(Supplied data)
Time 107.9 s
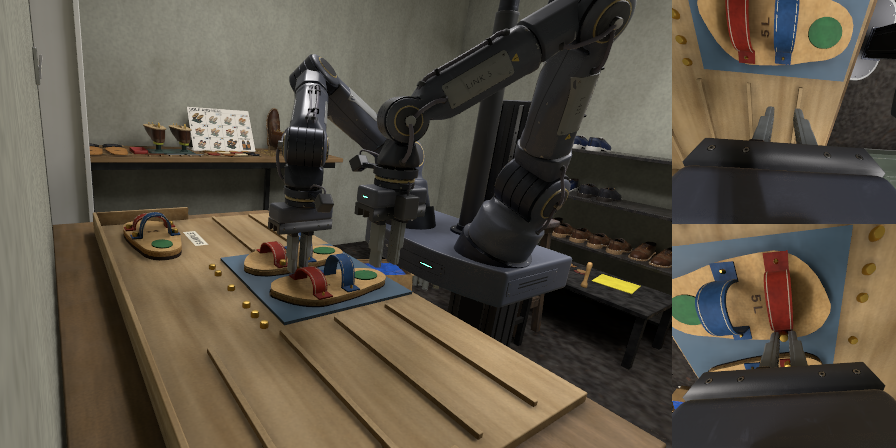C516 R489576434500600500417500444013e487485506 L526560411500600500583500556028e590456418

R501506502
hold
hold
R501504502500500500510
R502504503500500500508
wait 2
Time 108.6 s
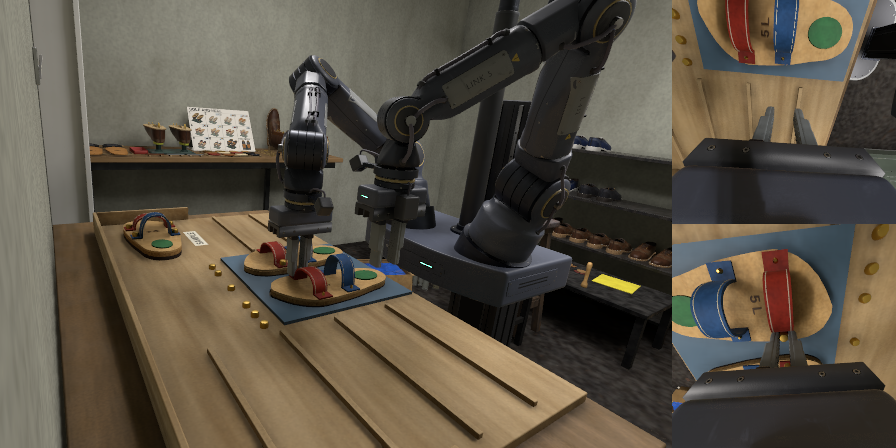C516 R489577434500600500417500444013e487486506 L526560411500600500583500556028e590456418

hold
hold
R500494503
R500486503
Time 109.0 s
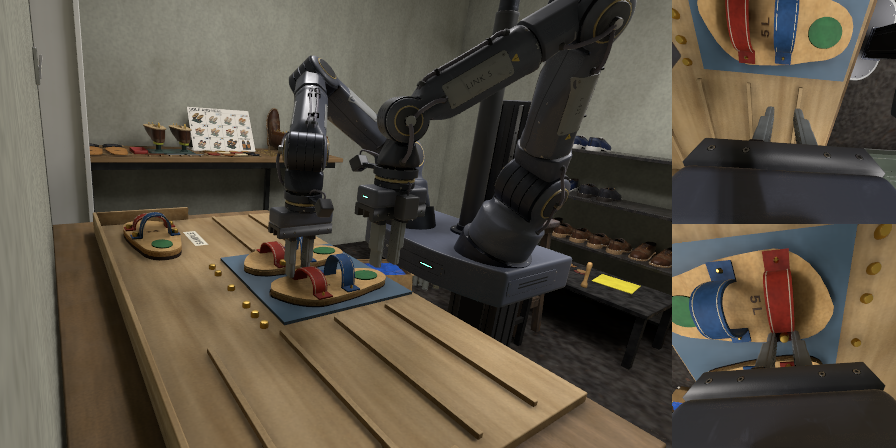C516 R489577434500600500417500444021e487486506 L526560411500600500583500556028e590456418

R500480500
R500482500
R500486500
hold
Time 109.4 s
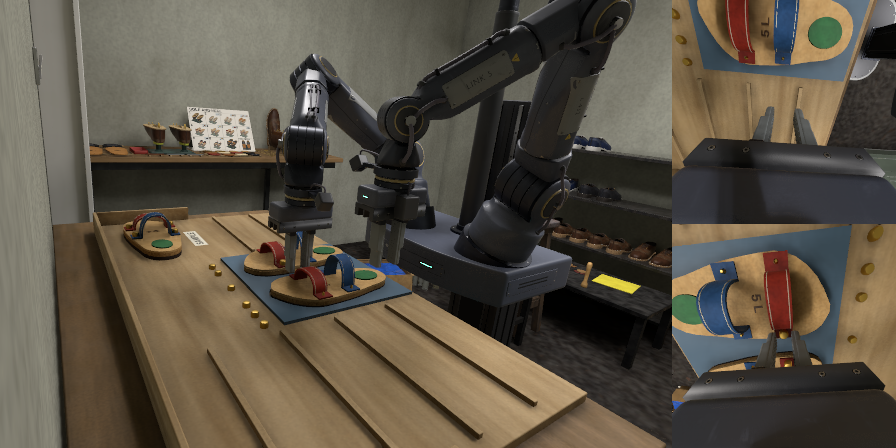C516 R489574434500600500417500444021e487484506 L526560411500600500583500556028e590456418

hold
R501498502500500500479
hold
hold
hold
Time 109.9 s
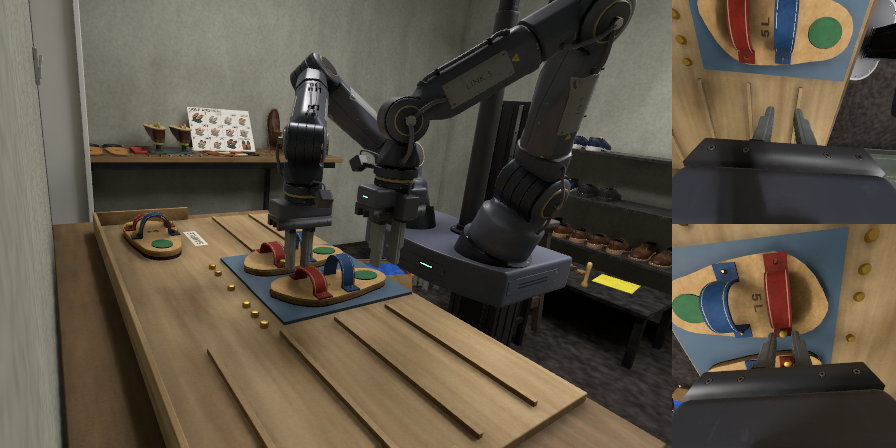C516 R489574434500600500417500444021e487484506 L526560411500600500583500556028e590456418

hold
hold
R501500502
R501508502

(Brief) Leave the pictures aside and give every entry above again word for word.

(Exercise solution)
Time 107.9 s
C516 R489576434500600500417500444013e487485506 L526560411500600500583500556028e590456418

R501506502
hold
hold
R501504502500500500510
R502504503500500500508
wait 2
Time 108.6 s
C516 R489577434500600500417500444013e487486506 L526560411500600500583500556028e590456418

hold
hold
R500494503
R500486503
Time 109.0 s
C516 R489577434500600500417500444021e487486506 L526560411500600500583500556028e590456418

R500480500
R500482500
R500486500
hold
Time 109.4 s
C516 R489574434500600500417500444021e487484506 L526560411500600500583500556028e590456418

hold
R501498502500500500479
hold
hold
hold
Time 109.9 s
C516 R489574434500600500417500444021e487484506 L526560411500600500583500556028e590456418

hold
hold
R501500502
R501508502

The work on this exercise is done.